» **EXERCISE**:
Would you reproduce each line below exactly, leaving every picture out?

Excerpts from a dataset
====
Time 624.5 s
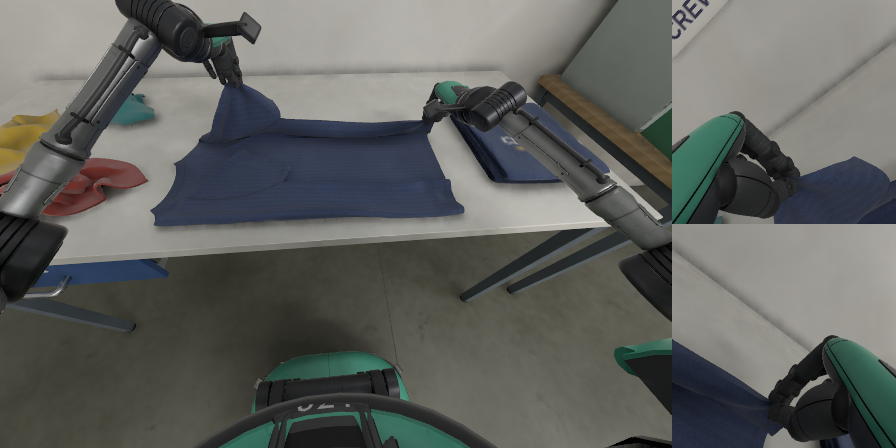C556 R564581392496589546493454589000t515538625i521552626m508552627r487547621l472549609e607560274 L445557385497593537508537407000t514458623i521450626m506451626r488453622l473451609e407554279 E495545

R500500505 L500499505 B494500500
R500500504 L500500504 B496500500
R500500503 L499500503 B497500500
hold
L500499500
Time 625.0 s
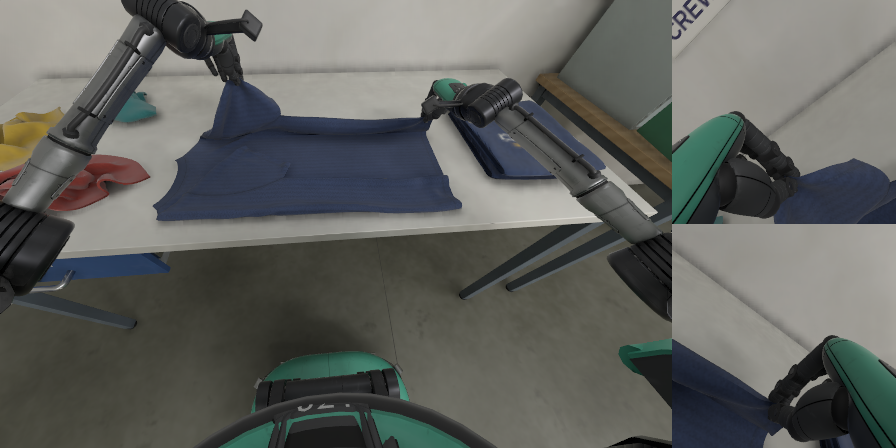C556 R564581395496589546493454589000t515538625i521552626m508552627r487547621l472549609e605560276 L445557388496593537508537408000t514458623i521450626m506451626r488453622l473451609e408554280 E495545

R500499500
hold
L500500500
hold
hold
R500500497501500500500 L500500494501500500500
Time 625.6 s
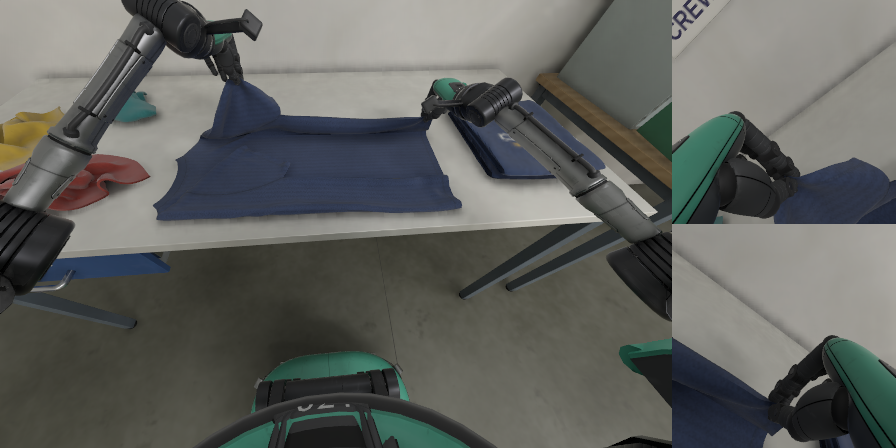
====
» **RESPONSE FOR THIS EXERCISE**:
Time 624.5 s
C556 R564581392496589546493454589000t515538625i521552626m508552627r487547621l472549609e607560274 L445557385497593537508537407000t514458623i521450626m506451626r488453622l473451609e407554279 E495545

R500500505 L500499505 B494500500
R500500504 L500500504 B496500500
R500500503 L499500503 B497500500
hold
L500499500
Time 625.0 s
C556 R564581395496589546493454589000t515538625i521552626m508552627r487547621l472549609e605560276 L445557388496593537508537408000t514458623i521450626m506451626r488453622l473451609e408554280 E495545

R500499500
hold
L500500500
hold
hold
R500500497501500500500 L500500494501500500500
Time 625.6 s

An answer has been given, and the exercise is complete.